- Born: Monica Angela Rose 11 February 1948 London, England
- Died: 2 February 1994 (aged 45) Leicester, England
- Occupation: Game show hostess
- Years active: 1963–1977
- Height: 4 ft 9 in (1.45 m)
- Spouse: Terry Dunnell ​(m. 1982)​

= Monica Rose =

British TV quiz show hostess

Monica Angela Rose (11 February 1948 – 2 February 1994) was a British TV quiz show hostess, who appeared on Double Your Money and The Sky's the Limit, both presented by Hughie Green. Rose was known for her Cockney accent, a novelty among TV presenters of the time.

==Biography and showbusiness career==
Rose was born in White City, London in 1948. Her father was a London Underground train driver and her mother a cleaner at White City Stadium. In 1963, at the age of just 15, whilst working as a young accounts clerk, she was given tickets for a recording of the Hughie Green quiz show called Double Your Money. The show offered a choice of 42 subjects and offered £1 for the answer to a question given by the host with the chance to double their money from £1 up to a maximum of £32. The top prize was £1,000. Rose was plucked from the audience to take part and despite winning only £8 (on her chosen subject of 'Famous Women') she had the strength of personality to persuade Green (he was "impressed by her cockney charm and manner") to invite her back as a guest hostess on the show six weeks later. She was quoted as saying "Coming from a rough council estate, it was a lot to take in. Being picked up in a Rolls (referring to a Rolls-Royce motor car) and travelling by private plane." She stayed for three years until leaving although returned to the show before it was taken off air in July 1968 as a result of the broadcaster, Associated-Rediffusion, losing their franchise later that month.

Success for Rose had included a stage act with Green, based on the format of Double Your Money. The stage act was popular in summer seasons and their act was even shown in a Royal Variety Performance. In 1965 when Double Your Money was taken to the Soviet Union, the Soviet cultural attache, who was based in London, made it a condition that 'the little cockney girl Monica' had to go with the performance. A year later, in December 1966, Rose performed a duet with her co-presenter Hughie Green which was recorded on the 'B' side of the single "Cuddle up Baby" called "Clap Your Hands". The music to "Clap Your Hands" was written by Barrie Gosney a presenter who appeared in many television commercials and advertising magazines.

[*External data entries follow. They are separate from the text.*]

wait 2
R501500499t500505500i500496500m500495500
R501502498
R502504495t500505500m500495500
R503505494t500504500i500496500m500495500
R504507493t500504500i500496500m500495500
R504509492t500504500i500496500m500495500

She later worked on The Sky's the Limit which was broadcast from 10 July 1970 until 5 July 1974. This was a travel-themed version of the show Double Your Money. The questions were based on geography and the top prize was 21,000 air miles and £600 in spending money.

==Personal life==
Rose left show business in 1977 and was admitted to hospital three years later suffering from a nervous breakdown. In 1982 she married Terry Dunnell a Baptist lay preacher and officer of a religious group called the Frontier Youth Trust.
Dunnell wrote several books on Christianity including Mission and Young People at Risk: a Challenge to the Church written in 1985. Rose became a Christian and settled with him in Leicester where she worked as a checkout operator in a supermarket. She paid regular visits to a local young offenders' centre up until 1993. After battling depression, Rose took her own life by overdosing on antidepressants and tranquillisers in 1994.